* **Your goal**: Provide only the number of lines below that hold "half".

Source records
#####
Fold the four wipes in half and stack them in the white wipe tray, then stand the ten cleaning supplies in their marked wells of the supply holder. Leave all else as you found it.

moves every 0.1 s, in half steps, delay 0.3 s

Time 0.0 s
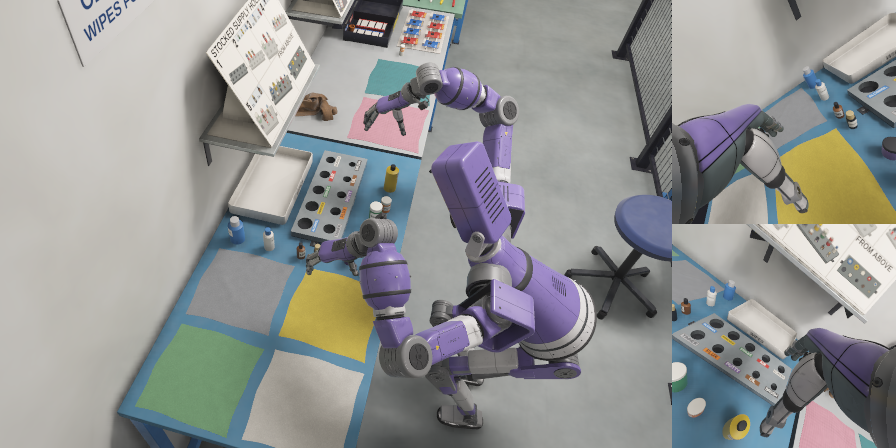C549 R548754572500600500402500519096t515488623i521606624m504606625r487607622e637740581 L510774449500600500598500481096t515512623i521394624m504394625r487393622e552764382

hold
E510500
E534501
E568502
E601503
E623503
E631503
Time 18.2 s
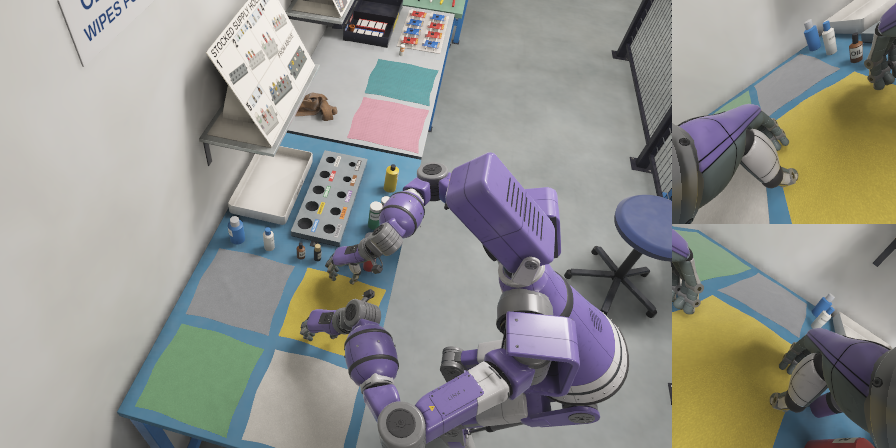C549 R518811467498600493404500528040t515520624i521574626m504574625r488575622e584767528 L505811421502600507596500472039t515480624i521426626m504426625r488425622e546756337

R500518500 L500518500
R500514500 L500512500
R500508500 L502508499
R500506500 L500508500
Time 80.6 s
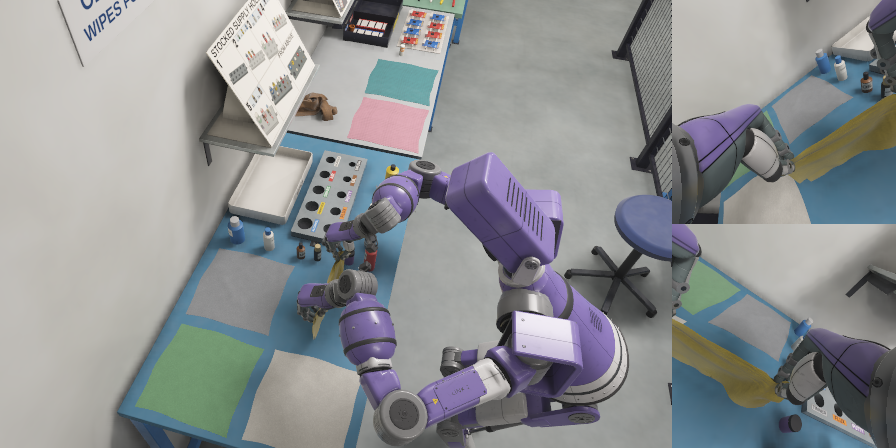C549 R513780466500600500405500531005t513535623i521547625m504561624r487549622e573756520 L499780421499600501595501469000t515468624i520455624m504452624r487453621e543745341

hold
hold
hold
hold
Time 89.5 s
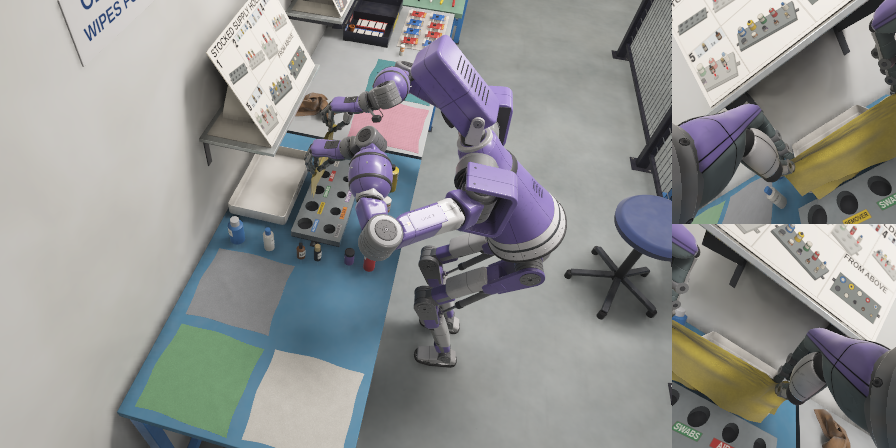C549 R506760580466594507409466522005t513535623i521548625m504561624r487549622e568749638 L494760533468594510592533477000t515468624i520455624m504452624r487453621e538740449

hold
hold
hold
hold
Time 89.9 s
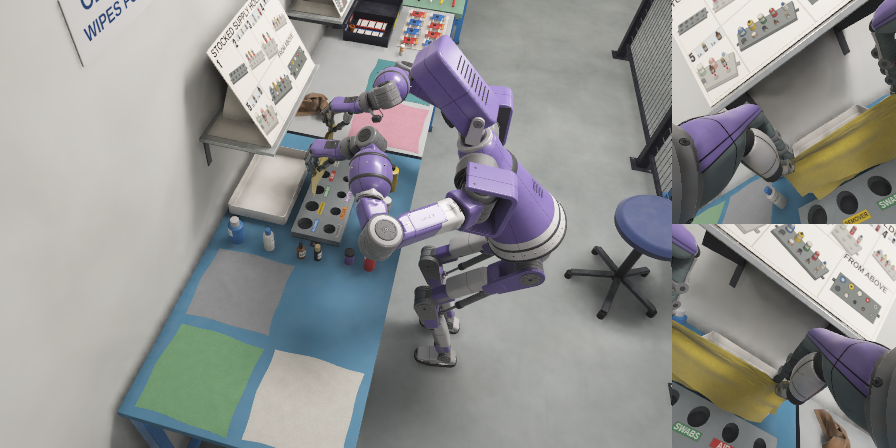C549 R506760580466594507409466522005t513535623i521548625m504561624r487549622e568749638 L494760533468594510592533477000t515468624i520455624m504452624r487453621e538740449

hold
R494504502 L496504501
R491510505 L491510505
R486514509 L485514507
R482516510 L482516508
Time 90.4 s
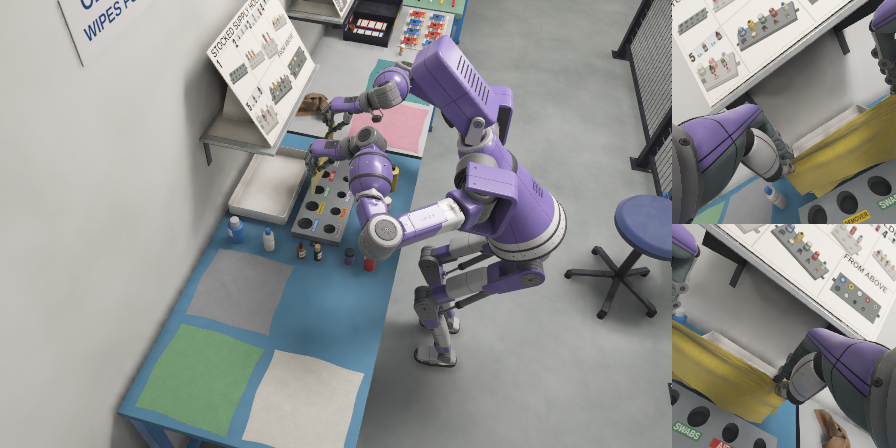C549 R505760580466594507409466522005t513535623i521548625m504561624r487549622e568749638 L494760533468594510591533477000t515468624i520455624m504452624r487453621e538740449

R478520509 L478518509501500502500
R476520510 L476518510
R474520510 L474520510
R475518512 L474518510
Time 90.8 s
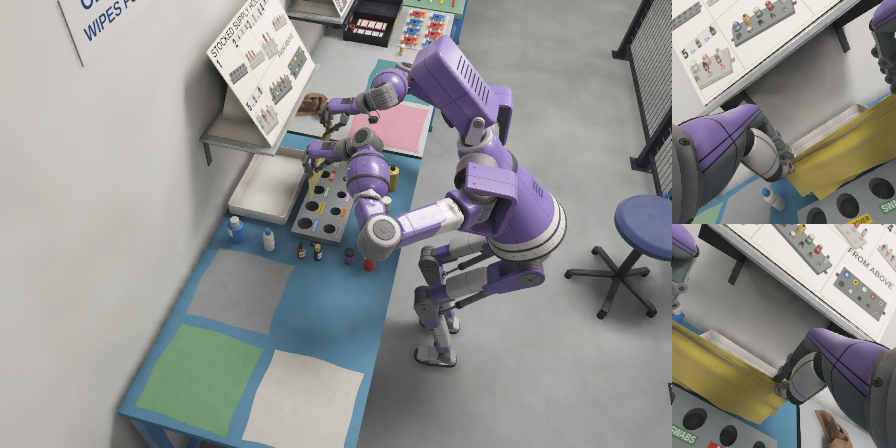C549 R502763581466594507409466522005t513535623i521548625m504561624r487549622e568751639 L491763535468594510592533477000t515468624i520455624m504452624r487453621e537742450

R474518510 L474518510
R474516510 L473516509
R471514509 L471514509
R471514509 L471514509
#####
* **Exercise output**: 2